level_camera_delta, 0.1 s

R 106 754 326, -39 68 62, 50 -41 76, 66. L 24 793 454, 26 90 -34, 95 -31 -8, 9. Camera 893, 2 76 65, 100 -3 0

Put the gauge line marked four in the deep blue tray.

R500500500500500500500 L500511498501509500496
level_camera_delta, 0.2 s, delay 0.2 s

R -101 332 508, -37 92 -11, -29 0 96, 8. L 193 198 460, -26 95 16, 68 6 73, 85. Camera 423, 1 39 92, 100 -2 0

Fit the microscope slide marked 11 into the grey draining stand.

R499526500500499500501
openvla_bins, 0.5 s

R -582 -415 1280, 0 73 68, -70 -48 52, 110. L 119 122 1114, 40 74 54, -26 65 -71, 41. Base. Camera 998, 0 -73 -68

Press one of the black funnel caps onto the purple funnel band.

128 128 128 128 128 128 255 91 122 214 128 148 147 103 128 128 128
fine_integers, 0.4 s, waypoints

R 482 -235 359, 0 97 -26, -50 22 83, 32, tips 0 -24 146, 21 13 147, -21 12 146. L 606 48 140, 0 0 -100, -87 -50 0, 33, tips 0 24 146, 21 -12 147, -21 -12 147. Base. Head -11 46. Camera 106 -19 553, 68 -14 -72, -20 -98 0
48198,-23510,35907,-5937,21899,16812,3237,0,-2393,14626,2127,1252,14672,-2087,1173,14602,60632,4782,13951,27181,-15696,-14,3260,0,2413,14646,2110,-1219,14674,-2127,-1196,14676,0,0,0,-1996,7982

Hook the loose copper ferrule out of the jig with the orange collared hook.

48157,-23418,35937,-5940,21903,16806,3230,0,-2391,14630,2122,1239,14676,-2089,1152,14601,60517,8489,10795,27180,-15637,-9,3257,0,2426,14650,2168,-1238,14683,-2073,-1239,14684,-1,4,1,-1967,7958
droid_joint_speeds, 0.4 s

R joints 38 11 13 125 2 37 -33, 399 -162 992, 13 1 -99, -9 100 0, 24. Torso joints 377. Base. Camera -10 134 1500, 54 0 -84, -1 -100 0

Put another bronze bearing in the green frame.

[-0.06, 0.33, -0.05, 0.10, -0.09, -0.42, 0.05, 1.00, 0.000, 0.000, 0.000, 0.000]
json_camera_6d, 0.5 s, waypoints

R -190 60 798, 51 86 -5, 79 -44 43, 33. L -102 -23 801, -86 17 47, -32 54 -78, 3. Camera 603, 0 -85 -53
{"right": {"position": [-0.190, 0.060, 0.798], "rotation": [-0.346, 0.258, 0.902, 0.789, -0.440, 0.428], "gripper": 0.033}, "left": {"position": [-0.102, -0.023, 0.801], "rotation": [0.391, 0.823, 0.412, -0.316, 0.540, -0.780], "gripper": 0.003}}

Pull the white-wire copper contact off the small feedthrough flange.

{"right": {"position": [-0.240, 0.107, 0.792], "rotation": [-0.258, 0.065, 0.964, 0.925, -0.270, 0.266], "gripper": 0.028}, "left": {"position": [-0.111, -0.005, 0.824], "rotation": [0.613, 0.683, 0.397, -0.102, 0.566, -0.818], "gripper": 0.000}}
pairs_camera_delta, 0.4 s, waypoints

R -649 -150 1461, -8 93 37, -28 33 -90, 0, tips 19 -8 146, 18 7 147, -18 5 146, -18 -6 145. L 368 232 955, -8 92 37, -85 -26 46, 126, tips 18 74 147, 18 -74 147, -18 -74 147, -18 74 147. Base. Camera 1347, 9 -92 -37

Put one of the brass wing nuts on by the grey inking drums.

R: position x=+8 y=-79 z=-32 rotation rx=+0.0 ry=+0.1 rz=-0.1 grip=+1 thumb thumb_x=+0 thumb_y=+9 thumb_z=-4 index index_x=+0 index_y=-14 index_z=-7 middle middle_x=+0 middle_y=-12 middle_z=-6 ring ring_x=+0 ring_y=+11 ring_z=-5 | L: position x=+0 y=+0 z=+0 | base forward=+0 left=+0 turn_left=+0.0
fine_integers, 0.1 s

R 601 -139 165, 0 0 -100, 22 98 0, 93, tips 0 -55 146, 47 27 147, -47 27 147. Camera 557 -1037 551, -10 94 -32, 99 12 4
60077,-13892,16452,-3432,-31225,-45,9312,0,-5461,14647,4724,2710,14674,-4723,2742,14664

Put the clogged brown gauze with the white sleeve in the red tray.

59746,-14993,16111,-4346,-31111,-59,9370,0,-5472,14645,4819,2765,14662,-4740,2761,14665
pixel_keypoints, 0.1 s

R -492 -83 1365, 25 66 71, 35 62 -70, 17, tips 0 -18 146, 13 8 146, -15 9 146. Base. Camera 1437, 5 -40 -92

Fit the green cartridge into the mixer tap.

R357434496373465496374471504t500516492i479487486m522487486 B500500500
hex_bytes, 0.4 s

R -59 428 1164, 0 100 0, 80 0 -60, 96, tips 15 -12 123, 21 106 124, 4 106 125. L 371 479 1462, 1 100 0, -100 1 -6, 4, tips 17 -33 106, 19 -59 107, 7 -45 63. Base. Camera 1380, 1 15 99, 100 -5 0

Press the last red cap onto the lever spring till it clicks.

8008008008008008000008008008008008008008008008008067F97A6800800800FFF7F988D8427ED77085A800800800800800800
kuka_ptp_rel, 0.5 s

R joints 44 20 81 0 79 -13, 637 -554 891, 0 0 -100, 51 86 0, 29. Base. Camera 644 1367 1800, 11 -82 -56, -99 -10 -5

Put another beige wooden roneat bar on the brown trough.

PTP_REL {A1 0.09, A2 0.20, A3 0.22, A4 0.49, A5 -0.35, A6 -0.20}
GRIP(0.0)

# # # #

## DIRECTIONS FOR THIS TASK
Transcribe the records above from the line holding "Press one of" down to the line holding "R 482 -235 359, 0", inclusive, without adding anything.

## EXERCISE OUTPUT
Press one of the black funnel caps onto the purple funnel band.

128 128 128 128 128 128 255 91 122 214 128 148 147 103 128 128 128
fine_integers, 0.4 s, waypoints

R 482 -235 359, 0 97 -26, -50 22 83, 32, tips 0 -24 146, 21 13 147, -21 12 146. L 606 48 140, 0 0 -100, -87 -50 0, 33, tips 0 24 146, 21 -12 147, -21 -12 147. Base. Head -11 46. Camera 106 -19 553, 68 -14 -72, -20 -98 0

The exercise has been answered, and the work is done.